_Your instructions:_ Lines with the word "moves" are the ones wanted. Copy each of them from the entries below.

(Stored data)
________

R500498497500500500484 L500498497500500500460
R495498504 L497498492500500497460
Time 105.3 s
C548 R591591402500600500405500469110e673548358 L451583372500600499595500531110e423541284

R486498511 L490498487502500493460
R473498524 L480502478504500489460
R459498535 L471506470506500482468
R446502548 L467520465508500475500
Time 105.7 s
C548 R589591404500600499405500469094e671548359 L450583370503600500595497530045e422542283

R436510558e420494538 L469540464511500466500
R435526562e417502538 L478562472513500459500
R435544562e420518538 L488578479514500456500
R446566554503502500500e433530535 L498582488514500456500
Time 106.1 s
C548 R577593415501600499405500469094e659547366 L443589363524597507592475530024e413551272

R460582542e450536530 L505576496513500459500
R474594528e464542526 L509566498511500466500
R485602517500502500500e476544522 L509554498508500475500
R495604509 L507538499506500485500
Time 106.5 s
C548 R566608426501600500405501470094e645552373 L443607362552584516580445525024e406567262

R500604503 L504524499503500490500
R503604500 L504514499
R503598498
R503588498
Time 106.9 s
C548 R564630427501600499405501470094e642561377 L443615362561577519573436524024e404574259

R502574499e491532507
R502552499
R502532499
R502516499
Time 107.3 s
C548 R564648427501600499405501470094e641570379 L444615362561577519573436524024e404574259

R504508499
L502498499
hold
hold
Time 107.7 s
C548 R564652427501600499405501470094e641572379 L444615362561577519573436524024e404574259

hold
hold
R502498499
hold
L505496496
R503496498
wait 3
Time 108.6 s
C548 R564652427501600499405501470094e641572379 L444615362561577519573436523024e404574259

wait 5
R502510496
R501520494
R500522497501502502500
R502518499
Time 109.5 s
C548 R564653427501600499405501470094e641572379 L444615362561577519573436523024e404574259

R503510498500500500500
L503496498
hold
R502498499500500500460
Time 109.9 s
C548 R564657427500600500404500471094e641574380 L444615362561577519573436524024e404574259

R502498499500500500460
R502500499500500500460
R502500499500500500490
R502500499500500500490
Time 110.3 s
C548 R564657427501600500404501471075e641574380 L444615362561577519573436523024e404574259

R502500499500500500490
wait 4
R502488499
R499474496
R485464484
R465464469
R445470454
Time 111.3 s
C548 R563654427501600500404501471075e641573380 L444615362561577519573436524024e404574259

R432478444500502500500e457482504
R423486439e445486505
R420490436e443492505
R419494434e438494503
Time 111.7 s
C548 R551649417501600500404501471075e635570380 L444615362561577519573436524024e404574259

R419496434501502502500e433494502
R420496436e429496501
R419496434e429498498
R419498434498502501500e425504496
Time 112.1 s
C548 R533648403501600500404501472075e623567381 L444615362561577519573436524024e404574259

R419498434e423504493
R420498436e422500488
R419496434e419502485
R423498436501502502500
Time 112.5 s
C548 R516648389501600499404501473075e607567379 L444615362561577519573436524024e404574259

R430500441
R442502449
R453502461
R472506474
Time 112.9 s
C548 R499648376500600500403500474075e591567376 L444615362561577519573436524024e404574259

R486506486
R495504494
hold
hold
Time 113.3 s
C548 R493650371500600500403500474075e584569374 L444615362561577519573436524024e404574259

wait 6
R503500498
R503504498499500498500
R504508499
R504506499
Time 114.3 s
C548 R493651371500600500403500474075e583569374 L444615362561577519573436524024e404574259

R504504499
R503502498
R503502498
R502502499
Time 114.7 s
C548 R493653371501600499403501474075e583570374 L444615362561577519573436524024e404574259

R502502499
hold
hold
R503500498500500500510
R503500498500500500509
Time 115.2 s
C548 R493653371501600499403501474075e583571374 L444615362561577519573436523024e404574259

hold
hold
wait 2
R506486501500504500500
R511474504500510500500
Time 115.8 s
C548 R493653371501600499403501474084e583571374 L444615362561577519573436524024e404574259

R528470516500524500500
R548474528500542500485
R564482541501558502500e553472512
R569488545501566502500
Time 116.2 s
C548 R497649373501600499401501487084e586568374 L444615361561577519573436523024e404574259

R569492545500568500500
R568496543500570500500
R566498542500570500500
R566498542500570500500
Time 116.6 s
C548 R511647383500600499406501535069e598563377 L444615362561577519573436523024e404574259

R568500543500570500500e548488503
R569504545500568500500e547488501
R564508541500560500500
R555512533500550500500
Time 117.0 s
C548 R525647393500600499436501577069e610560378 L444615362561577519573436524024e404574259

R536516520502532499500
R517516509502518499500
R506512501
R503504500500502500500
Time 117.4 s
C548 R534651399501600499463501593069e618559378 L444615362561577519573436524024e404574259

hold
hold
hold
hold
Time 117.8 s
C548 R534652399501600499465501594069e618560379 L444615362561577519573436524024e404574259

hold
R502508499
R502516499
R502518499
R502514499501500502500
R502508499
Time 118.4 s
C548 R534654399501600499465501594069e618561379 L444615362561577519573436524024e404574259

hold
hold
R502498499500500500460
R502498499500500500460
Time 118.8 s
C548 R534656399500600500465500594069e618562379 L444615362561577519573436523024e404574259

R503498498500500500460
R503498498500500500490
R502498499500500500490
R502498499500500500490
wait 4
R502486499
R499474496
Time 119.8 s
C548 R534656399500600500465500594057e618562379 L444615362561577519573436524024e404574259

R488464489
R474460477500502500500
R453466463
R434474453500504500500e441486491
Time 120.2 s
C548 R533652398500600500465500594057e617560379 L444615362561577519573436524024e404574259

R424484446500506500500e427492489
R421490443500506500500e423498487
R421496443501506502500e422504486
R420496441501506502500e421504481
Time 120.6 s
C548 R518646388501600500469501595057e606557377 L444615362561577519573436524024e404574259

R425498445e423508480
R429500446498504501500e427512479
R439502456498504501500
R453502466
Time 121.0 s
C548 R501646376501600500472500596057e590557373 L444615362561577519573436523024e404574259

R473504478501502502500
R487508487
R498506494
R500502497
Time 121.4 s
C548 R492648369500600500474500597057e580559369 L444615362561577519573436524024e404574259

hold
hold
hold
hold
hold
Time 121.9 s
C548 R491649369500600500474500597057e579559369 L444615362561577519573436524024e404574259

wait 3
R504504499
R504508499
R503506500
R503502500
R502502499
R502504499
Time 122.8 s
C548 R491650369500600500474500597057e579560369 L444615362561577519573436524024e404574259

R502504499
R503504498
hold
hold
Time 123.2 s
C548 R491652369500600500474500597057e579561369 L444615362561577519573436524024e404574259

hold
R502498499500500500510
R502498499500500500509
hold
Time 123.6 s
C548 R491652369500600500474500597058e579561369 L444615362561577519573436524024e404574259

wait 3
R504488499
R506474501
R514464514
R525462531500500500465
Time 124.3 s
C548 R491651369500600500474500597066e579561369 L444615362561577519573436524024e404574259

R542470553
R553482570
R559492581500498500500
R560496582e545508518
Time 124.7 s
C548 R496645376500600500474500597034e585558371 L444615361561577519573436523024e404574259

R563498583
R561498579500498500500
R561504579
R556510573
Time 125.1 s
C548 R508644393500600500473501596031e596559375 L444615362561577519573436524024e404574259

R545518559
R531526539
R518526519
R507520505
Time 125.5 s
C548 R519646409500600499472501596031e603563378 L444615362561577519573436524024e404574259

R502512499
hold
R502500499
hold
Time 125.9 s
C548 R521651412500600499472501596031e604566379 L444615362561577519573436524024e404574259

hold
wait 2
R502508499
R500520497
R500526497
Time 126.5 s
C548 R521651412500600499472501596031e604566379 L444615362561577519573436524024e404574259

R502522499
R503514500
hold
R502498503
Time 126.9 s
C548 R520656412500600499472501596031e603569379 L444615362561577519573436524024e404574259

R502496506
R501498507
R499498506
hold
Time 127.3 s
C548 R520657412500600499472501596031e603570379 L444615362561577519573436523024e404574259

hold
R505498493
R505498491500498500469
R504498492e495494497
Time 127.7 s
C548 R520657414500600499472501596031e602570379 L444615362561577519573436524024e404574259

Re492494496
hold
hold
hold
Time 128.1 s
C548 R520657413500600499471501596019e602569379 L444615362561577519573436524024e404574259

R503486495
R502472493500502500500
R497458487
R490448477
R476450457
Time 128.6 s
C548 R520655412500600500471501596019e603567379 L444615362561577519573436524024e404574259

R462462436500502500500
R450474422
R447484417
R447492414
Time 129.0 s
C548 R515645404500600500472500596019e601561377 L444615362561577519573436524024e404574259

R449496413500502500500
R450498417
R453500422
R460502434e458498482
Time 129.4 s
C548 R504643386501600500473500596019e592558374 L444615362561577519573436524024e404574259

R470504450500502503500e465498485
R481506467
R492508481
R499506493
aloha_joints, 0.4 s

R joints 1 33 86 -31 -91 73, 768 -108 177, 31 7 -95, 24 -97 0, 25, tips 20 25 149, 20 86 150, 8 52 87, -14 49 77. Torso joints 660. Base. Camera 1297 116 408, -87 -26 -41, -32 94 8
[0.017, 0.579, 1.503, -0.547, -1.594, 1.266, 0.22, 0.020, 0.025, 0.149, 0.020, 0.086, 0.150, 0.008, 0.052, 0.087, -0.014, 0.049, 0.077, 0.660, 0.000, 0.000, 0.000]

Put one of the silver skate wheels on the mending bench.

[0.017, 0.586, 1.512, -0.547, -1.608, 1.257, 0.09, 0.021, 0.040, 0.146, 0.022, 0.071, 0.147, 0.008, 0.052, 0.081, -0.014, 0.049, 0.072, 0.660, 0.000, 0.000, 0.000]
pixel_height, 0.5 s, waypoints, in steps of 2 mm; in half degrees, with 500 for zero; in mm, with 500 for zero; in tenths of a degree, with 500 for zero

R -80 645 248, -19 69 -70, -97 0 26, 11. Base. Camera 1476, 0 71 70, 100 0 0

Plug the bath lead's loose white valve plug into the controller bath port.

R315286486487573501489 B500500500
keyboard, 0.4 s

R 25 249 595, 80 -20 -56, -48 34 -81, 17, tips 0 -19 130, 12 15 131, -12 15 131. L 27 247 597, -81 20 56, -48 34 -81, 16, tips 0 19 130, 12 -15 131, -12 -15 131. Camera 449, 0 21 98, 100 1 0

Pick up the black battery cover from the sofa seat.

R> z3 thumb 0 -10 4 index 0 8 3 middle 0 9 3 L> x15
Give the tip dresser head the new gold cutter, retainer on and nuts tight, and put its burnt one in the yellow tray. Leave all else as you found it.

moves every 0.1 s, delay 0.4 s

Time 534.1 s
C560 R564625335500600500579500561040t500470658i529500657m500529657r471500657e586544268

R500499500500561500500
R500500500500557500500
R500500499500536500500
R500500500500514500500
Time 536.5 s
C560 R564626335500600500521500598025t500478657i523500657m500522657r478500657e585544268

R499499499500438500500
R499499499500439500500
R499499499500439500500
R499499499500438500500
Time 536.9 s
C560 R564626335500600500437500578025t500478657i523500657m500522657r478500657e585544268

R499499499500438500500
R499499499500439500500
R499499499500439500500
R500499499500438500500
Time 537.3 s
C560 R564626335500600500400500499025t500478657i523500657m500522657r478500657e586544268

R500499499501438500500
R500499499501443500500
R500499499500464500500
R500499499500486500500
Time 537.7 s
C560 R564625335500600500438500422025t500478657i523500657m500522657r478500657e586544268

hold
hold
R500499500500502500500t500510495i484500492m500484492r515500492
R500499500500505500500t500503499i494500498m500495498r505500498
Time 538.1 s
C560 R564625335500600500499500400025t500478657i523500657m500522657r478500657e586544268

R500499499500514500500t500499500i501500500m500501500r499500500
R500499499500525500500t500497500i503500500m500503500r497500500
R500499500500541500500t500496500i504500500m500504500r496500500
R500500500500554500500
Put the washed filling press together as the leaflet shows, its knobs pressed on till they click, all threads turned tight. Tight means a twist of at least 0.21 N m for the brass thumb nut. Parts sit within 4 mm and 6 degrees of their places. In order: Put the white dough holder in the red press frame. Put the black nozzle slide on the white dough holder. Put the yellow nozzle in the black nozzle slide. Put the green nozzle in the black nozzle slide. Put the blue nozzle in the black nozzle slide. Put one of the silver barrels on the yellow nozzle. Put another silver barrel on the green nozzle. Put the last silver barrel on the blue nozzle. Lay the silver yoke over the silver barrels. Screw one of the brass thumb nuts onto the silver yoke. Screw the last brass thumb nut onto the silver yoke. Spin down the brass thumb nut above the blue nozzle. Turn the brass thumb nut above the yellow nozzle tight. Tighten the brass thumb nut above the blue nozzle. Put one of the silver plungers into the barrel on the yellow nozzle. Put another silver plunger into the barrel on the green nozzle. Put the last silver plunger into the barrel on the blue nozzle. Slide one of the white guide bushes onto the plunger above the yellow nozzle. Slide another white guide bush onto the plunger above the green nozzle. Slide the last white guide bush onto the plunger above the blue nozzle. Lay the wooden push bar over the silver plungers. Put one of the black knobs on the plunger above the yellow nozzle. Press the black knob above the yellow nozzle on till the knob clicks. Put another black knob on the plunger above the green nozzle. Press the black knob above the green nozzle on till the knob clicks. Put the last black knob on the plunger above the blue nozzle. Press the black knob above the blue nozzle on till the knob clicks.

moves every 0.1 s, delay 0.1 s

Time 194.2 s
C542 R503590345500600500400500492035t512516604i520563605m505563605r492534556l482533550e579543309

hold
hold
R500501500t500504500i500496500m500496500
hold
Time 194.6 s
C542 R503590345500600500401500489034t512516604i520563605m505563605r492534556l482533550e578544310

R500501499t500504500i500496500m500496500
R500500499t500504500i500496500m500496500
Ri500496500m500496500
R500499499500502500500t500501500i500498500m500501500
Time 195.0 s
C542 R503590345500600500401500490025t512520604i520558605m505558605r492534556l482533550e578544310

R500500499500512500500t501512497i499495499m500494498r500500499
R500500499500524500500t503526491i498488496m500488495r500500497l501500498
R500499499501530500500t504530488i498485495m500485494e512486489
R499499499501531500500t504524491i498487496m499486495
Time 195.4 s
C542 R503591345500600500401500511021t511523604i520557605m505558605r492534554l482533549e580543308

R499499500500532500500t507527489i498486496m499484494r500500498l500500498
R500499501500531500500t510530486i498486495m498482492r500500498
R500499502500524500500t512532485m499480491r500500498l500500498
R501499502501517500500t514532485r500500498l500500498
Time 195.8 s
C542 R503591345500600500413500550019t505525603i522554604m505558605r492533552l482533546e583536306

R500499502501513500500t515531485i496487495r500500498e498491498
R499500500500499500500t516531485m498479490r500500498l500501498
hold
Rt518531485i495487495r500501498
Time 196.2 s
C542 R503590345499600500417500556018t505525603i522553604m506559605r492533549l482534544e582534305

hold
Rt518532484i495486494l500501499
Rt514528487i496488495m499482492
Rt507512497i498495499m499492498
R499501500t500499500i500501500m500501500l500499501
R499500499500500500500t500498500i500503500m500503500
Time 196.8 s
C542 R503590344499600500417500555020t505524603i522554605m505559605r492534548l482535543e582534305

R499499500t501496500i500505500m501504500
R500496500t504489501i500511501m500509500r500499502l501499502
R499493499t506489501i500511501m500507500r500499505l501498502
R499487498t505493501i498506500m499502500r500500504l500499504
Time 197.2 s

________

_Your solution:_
moves every 0.1 s, delay 0.4 s
moves every 0.1 s, delay 0.1 s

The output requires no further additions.